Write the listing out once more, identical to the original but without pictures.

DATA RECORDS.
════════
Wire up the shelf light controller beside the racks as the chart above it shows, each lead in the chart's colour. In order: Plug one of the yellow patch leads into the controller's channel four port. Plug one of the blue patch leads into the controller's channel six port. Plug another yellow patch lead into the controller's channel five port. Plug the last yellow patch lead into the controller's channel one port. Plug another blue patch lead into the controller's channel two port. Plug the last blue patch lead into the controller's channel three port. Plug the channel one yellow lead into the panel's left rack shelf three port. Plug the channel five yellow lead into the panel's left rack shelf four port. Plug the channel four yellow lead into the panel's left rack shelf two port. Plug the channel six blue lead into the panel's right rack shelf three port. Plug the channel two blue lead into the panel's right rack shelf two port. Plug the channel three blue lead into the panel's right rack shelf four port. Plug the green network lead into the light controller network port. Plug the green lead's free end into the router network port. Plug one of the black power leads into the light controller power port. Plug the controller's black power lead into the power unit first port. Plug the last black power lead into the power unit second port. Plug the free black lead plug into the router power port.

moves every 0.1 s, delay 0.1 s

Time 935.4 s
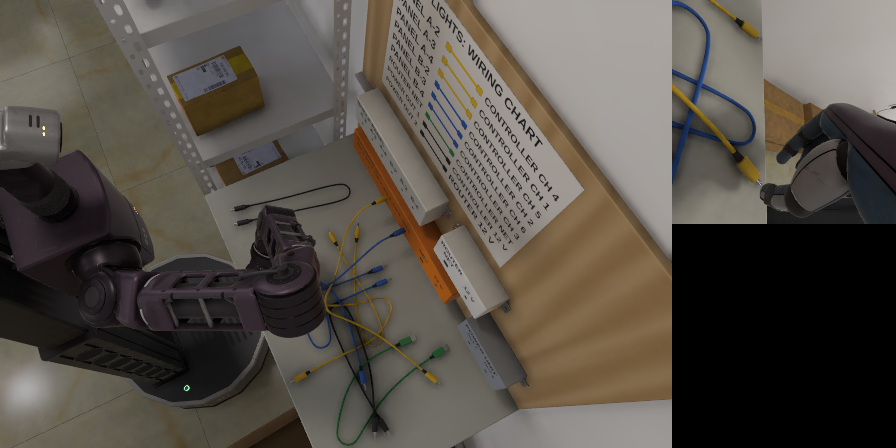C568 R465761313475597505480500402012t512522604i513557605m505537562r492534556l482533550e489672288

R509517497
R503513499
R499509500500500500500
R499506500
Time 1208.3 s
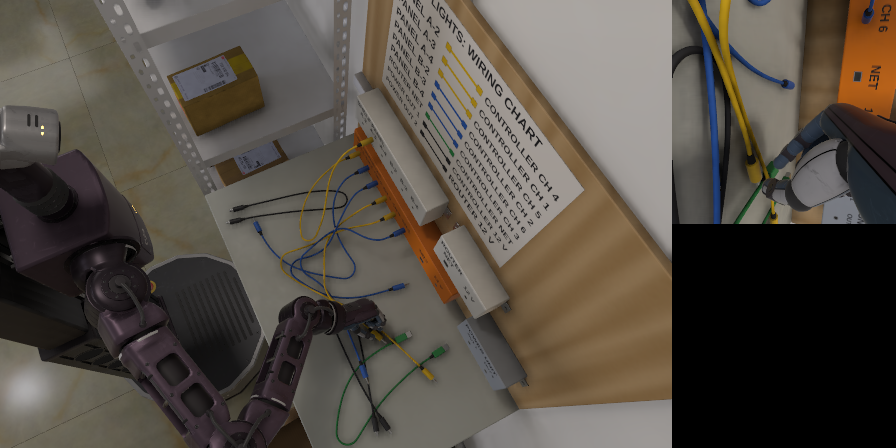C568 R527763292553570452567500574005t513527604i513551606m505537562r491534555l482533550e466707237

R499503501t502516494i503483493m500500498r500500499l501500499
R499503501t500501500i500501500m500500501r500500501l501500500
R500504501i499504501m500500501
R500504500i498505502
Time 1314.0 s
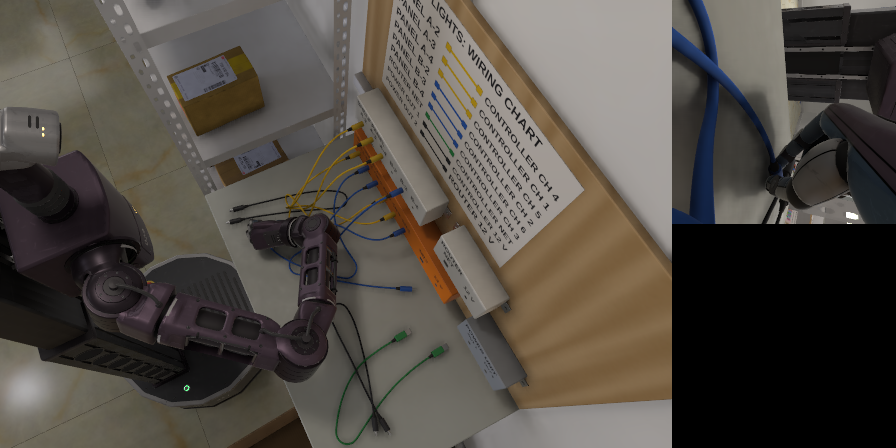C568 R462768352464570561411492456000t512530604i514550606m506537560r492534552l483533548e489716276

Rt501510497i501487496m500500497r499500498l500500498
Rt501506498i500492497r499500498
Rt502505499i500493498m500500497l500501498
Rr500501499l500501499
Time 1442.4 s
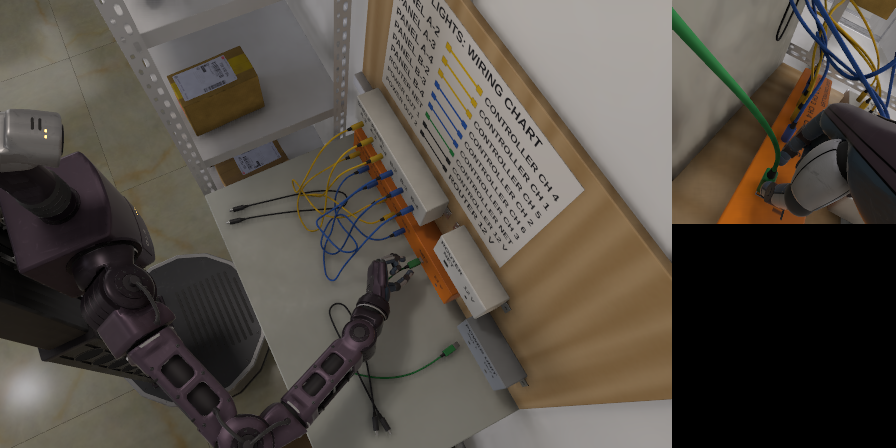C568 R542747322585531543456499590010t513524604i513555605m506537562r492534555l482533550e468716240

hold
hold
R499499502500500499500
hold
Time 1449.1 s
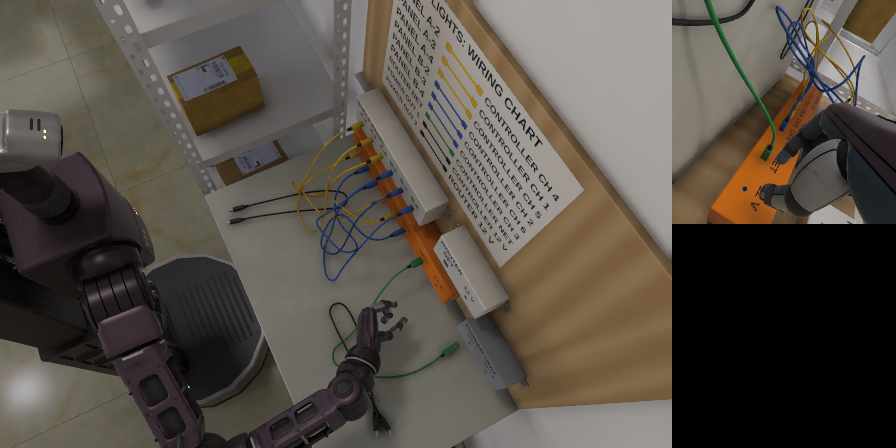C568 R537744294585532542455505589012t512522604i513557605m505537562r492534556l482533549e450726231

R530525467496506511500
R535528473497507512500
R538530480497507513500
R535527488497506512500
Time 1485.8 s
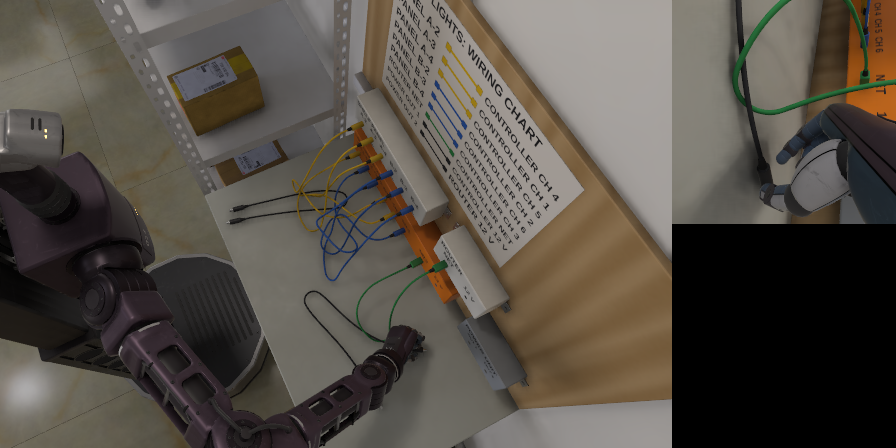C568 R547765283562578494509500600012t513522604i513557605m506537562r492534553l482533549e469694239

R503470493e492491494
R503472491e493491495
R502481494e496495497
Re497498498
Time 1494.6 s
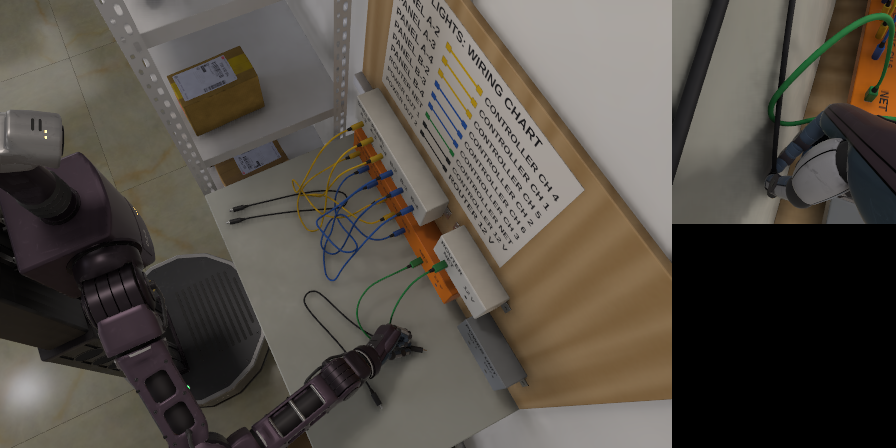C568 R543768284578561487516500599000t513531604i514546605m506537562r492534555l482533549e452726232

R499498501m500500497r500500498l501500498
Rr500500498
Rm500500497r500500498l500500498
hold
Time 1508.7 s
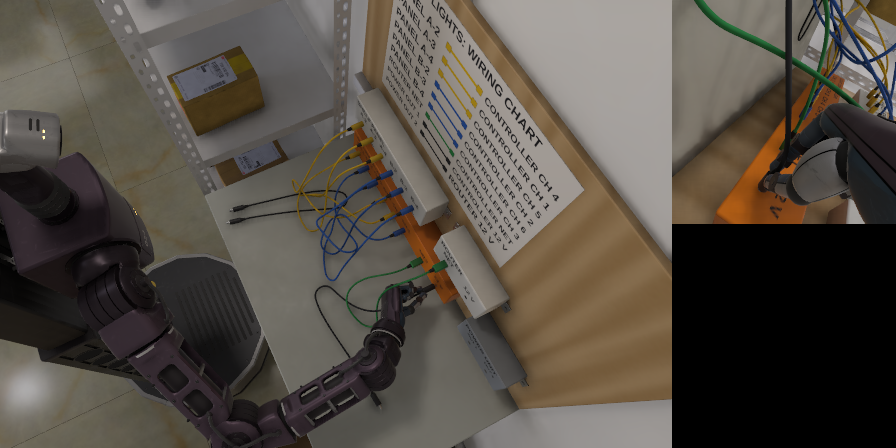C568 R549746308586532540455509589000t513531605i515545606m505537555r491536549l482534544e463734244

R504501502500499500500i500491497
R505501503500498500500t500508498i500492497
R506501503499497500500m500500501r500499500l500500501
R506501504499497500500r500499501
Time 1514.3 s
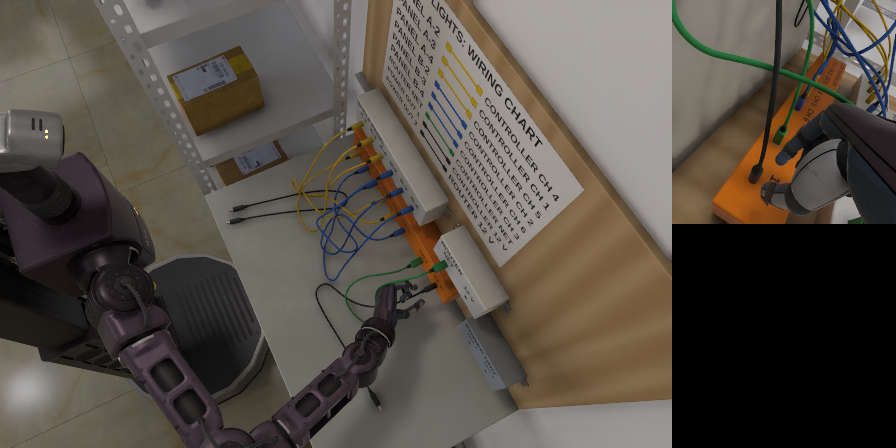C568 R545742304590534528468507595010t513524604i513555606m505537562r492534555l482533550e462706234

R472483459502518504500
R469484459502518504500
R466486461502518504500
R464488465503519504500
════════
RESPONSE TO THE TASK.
Wire up the shelf light controller beside the racks as the chart above it shows, each lead in the chart's colour. In order: Plug one of the yellow patch leads into the controller's channel four port. Plug one of the blue patch leads into the controller's channel six port. Plug another yellow patch lead into the controller's channel five port. Plug the last yellow patch lead into the controller's channel one port. Plug another blue patch lead into the controller's channel two port. Plug the last blue patch lead into the controller's channel three port. Plug the channel one yellow lead into the panel's left rack shelf three port. Plug the channel five yellow lead into the panel's left rack shelf four port. Plug the channel four yellow lead into the panel's left rack shelf two port. Plug the channel six blue lead into the panel's right rack shelf three port. Plug the channel two blue lead into the panel's right rack shelf two port. Plug the channel three blue lead into the panel's right rack shelf four port. Plug the green network lead into the light controller network port. Plug the green lead's free end into the router network port. Plug one of the black power leads into the light controller power port. Plug the controller's black power lead into the power unit first port. Plug the last black power lead into the power unit second port. Plug the free black lead plug into the router power port.

moves every 0.1 s, delay 0.1 s

Time 935.4 s
C568 R465761313475597505480500402012t512522604i513557605m505537562r492534556l482533550e489672288

R509517497
R503513499
R499509500500500500500
R499506500
Time 1208.3 s
C568 R527763292553570452567500574005t513527604i513551606m505537562r491534555l482533550e466707237

R499503501t502516494i503483493m500500498r500500499l501500499
R499503501t500501500i500501500m500500501r500500501l501500500
R500504501i499504501m500500501
R500504500i498505502
Time 1314.0 s
C568 R462768352464570561411492456000t512530604i514550606m506537560r492534552l483533548e489716276

Rt501510497i501487496m500500497r499500498l500500498
Rt501506498i500492497r499500498
Rt502505499i500493498m500500497l500501498
Rr500501499l500501499
Time 1442.4 s
C568 R542747322585531543456499590010t513524604i513555605m506537562r492534555l482533550e468716240

hold
hold
R499499502500500499500
hold
Time 1449.1 s
C568 R537744294585532542455505589012t512522604i513557605m505537562r492534556l482533549e450726231

R530525467496506511500
R535528473497507512500
R538530480497507513500
R535527488497506512500
Time 1485.8 s
C568 R547765283562578494509500600012t513522604i513557605m506537562r492534553l482533549e469694239

R503470493e492491494
R503472491e493491495
R502481494e496495497
Re497498498
Time 1494.6 s
C568 R543768284578561487516500599000t513531604i514546605m506537562r492534555l482533549e452726232

R499498501m500500497r500500498l501500498
Rr500500498
Rm500500497r500500498l500500498
hold
Time 1508.7 s
C568 R549746308586532540455509589000t513531605i515545606m505537555r491536549l482534544e463734244

R504501502500499500500i500491497
R505501503500498500500t500508498i500492497
R506501503499497500500m500500501r500499500l500500501
R506501504499497500500r500499501
Time 1514.3 s
C568 R545742304590534528468507595010t513524604i513555606m505537562r492534555l482533550e462706234

R472483459502518504500
R469484459502518504500
R466486461502518504500
R464488465503519504500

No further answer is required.